*Bounty: 50*

*Bounty: 50*

I have spent a lot of time reading book chapters, articles, online tutorials, etc., but with no clear answer (mostly because they only describe one-way ANOVA or other very specific applications). There have also been many similar questions on this site, but again no satisfactory answer for my purposes.

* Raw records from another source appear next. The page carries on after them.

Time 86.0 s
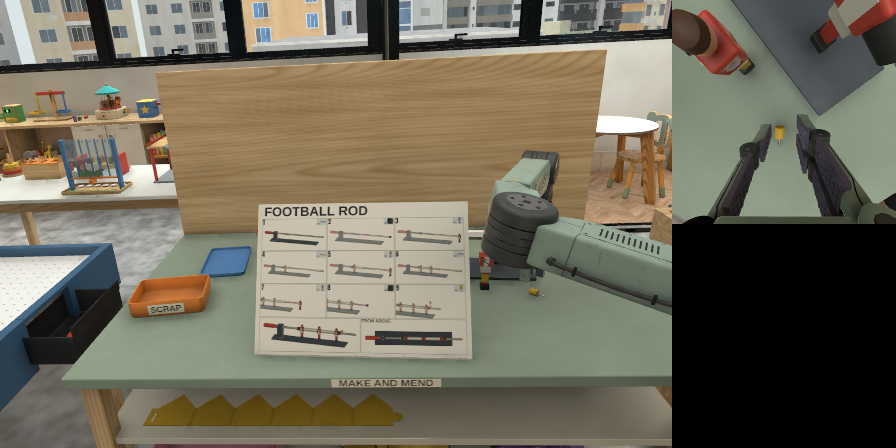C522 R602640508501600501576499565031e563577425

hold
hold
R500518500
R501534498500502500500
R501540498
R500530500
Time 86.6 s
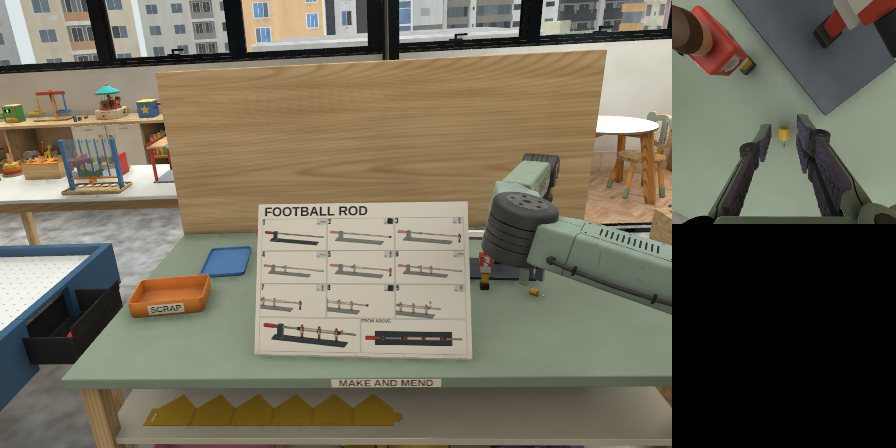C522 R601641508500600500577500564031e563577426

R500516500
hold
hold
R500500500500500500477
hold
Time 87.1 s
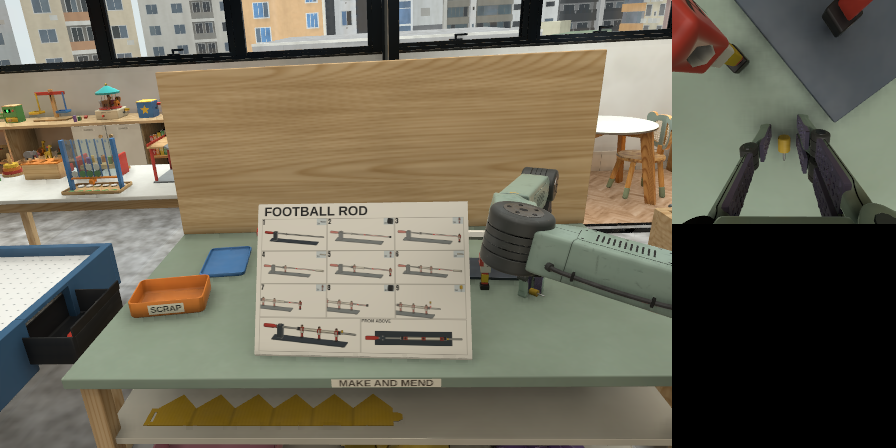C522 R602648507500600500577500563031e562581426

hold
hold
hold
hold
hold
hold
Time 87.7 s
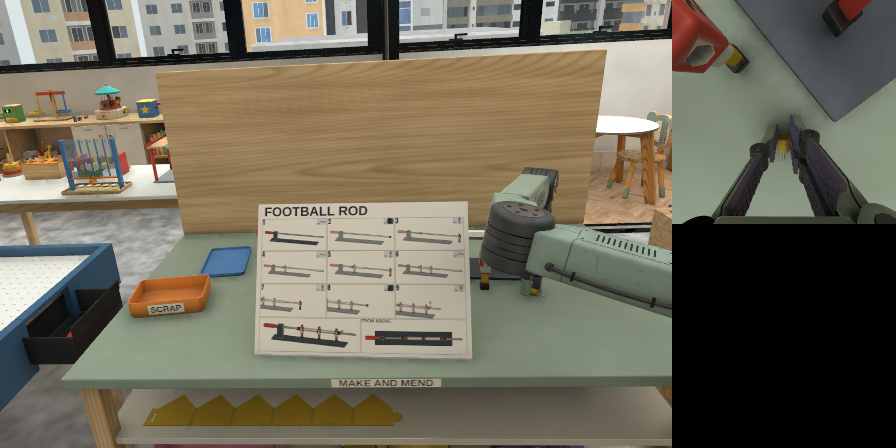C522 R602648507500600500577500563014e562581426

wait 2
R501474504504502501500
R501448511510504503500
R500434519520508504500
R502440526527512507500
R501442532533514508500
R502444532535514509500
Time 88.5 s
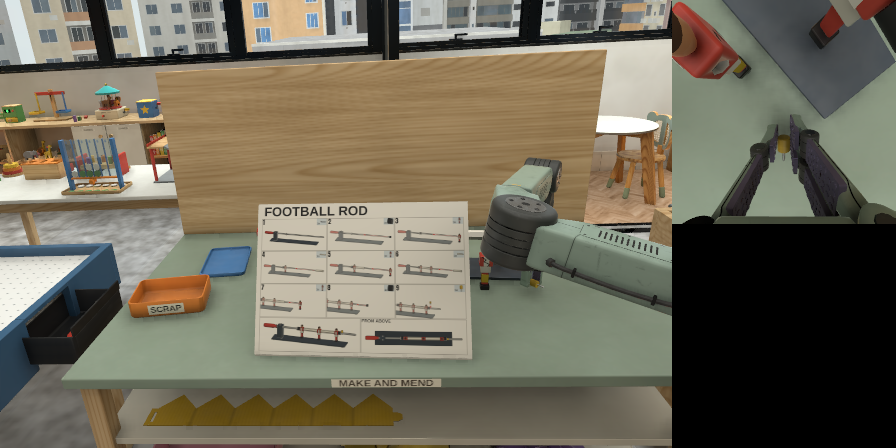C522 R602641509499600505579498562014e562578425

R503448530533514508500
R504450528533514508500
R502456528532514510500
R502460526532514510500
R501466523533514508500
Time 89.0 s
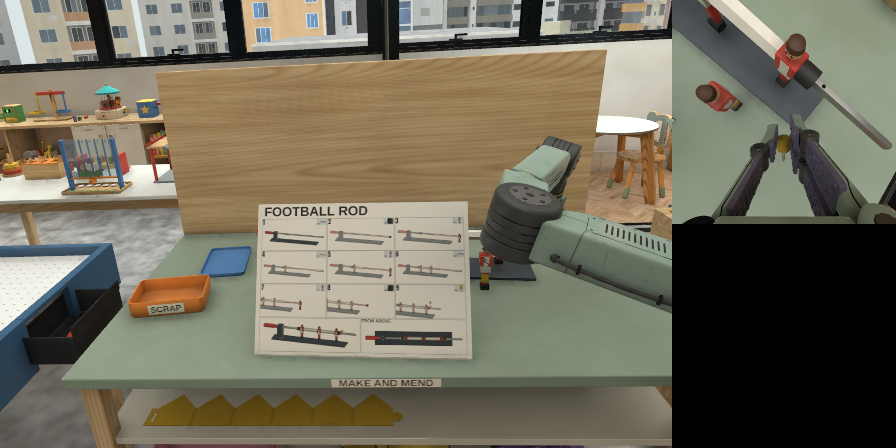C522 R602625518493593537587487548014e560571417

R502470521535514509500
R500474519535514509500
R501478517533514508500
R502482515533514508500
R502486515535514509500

**In essence, I’d like to know the clear and straightforward (non-technical), and completely generalizable (and practically implementable) answer for how to test the (in)famous ANOVA normality assumption given any number of within-subject or between-subject factors (with any number of levels).**

At least this tutorial advises to test the normality of every single cell, i.e. every possible combination of each level of each factor – but no references or detailed reasoning is given, and it seems quite extreme for complex designs. But most others (e.g. this answer or this book chapter or this video tutorial) suggests that only the residuals should be tested (regardless of within/between factors). Even if I assume that this is latter true, the question remains: which residuals should be tested?

In the following, I use the `R`

function `stats:aov`

output to illustrate in an example some potential answers.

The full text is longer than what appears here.